I am having a lot of feelings at the moment. Some might say, too many. My last session of therapy was really powerful. After it, I felt like I could punch a hole in the sky I had so much energy. I fizzed for about twenty-four hours afterwards. I was pretty sure I could do anything. Then I nose-dived and spent the rest of the week feeling like I could do absolutely nothing. In no particular order I have been tired, overwhelmed, stressed, deeply sad and wildly confused.
When I start stirring around in my metaphysical stuff, I tend to express it by feeling physically crappy. It’s a bit like I imagine I would feel if I went on one of those juice fasts, e.g. miserable. All the toxic shit comes out. In the last two weeks I have had a cyst on my tear duct, a cluster of migraines and now I am starting with a cold. I have also been experiencing issues with my vision and spent most of Tuesday afternoon trapped in a small room with an optometrist after having a terrifying experience of not being able to see very well while driving in the dark last week. I’m sure it’s a metaphor for how things are going. I probably need to turn inwards and feel my way towards clarity. I’d still rather not crash my car though.
The annoying thing is that all this is probably really good, right? Therapy isn’t an easy option. I have years of bottled up trauma and just plain galloping about unleashed trauma to deal with that have been compressed into the last few years into some kind of archipelago of crap that I need to navigate. It’s normal to feel all the feelings about it. Except that when I didn’t immediately sit down and reel off a brilliant novel or at least a passable essay about it, or figure out a way to elegantly kintsugi my broken brain I decided I had failed at therapy. I’ve been doing it for three weeks. I’m a smart woman. Why haven’t I conquered it yet? Whatever ‘it’ is.
Evidence, if further evidence were needed, that I am not even remotely done with therapy yet.
One thing I did learn is that I have started to comfort eat as a way of coping, which has taken the place of comfort spending. I don’t diet because I have a beloved daughter who taught me hard and valuable lessons through her struggles with that toxic crap. I don’t love my body. I don’t even have body neutrality. Mostly I ignore my body, which is probably another reason why it's making its presence felt at the moment in various ways. I just noticed that I had started eating things for reasons that were not just hunger, and that I had started eating things I didn’t really want or like. I am attempting to deal with this in a non insane way.

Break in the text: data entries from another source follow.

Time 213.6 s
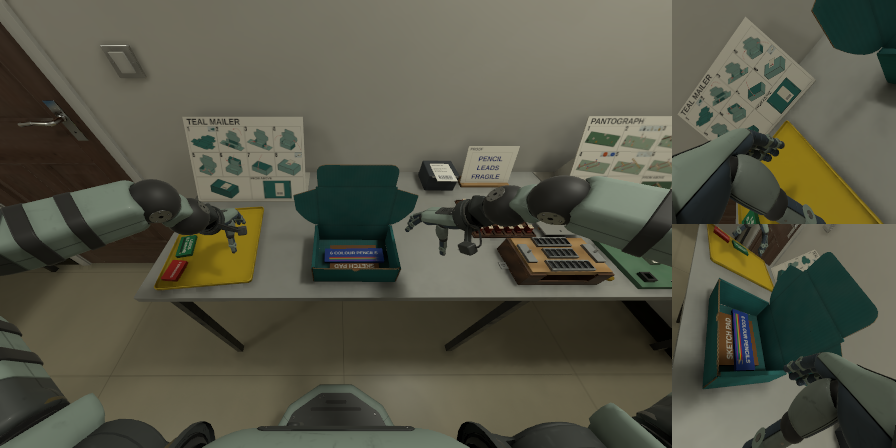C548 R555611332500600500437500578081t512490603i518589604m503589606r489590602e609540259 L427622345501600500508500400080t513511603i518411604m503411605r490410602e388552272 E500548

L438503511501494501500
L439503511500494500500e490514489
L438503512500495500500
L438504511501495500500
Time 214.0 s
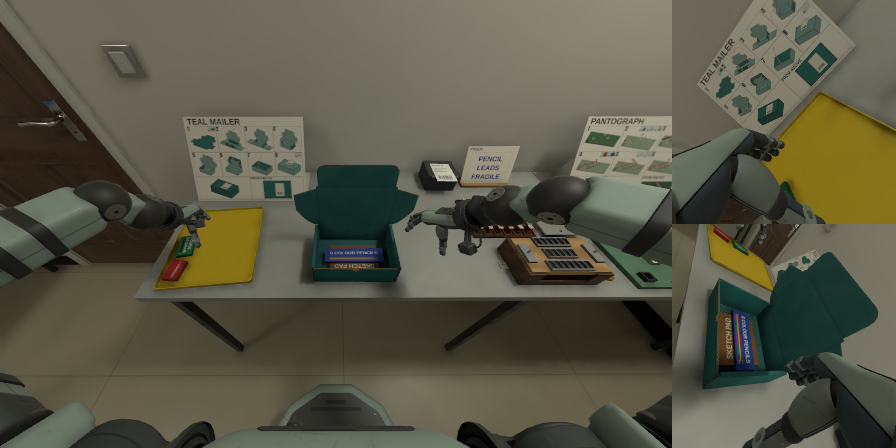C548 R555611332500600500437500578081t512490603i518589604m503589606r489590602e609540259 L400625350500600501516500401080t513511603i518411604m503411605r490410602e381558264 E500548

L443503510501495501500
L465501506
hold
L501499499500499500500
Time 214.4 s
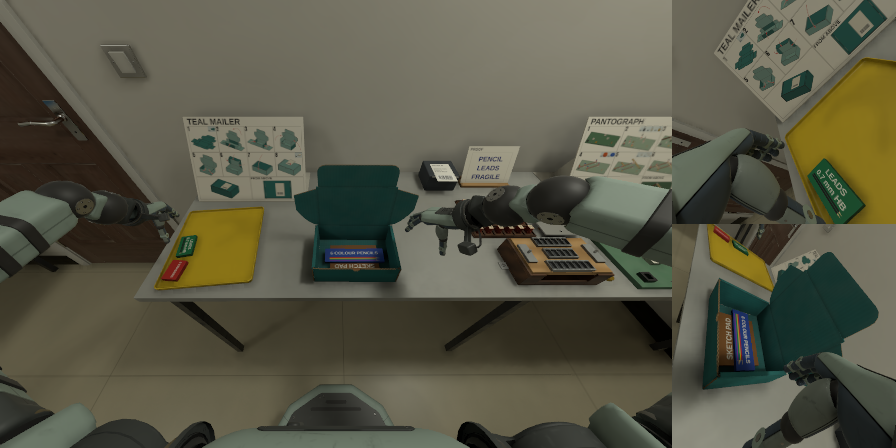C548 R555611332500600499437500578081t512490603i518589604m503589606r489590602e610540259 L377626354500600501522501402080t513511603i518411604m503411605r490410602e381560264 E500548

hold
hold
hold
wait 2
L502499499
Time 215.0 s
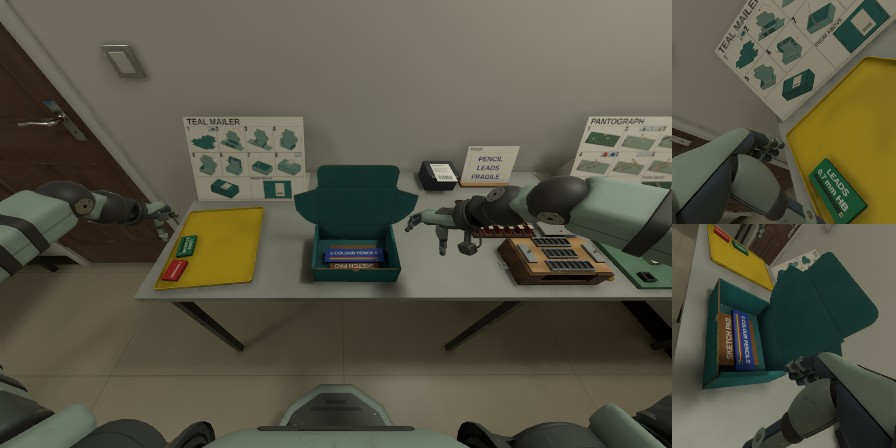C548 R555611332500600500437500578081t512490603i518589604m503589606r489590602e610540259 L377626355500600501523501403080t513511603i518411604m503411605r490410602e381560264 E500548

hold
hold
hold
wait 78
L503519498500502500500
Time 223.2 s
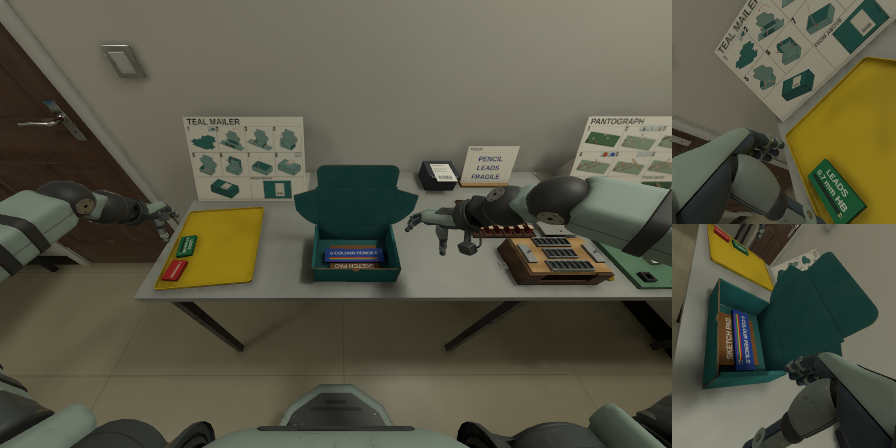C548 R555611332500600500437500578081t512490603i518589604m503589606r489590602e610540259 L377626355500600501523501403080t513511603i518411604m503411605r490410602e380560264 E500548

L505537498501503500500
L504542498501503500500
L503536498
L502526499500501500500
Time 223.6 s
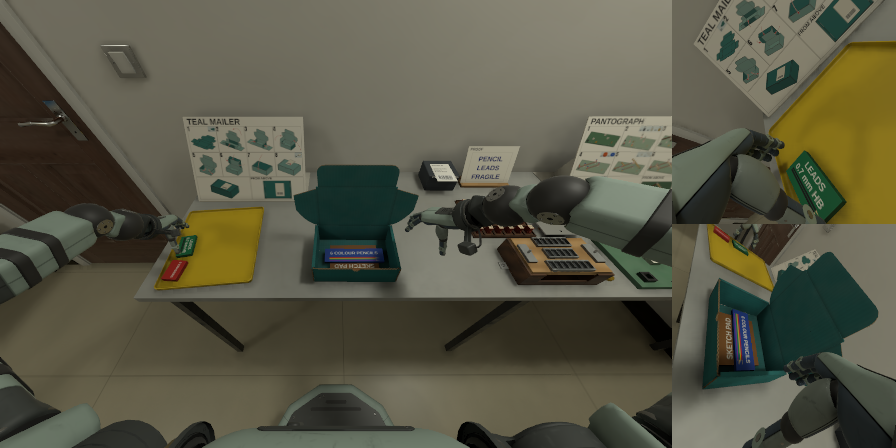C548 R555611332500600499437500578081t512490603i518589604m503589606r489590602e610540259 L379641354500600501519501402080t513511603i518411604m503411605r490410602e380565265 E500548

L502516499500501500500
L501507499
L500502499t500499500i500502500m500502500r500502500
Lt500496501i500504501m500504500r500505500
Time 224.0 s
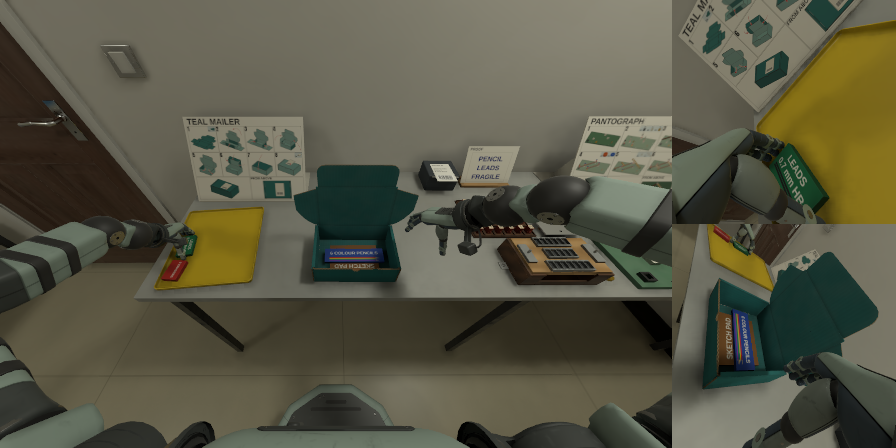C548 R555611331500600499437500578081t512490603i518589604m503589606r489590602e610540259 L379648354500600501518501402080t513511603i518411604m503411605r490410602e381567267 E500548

I clearly need a stress outlet and it’s no good stopping spending and comfort eating only to take up crack cocaine, so I have turned to Duolingo in my hour of need. I can’t see that learning French is going to do me much harm while I figure out a less crazy way of existing.
I wonder if you realise the honesty revealed to us about your efforts to unearth and alleviate deeply-held trauma actually is kintsugi to your soul, the humour knitting golden curves, lines and zigzags along the deepest, darkest fissures.
Uncanny how much your written path resonates. The holidays present an additional layer of exquisite stress like a radish rosette perched atop a shitty bagged salad. Which is fun. And uncomfortably vivid. You'll get through this no matter how many cream pies and pieces of broken brain china it takes. L' unité!